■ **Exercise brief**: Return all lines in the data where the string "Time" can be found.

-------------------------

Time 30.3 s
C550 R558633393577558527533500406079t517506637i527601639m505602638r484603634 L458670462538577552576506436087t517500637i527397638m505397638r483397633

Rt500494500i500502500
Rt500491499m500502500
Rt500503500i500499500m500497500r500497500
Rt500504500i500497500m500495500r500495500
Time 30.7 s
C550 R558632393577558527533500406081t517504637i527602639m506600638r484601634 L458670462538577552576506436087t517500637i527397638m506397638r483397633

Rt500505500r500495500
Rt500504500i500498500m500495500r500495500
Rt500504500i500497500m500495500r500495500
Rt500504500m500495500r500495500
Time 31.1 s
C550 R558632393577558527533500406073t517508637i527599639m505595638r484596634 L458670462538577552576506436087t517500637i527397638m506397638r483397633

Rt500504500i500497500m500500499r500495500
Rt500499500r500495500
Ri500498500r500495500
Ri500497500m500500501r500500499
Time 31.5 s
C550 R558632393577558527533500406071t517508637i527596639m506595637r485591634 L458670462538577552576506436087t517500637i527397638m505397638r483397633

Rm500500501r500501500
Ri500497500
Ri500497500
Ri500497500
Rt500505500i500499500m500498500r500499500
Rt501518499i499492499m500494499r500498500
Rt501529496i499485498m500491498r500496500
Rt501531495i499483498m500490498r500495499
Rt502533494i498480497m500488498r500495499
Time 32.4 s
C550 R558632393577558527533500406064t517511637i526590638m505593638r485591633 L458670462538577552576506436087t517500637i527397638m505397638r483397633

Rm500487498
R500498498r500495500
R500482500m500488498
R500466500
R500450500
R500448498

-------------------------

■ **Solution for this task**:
Time 30.3 s
Time 30.7 s
Time 31.1 s
Time 31.5 s
Time 32.4 s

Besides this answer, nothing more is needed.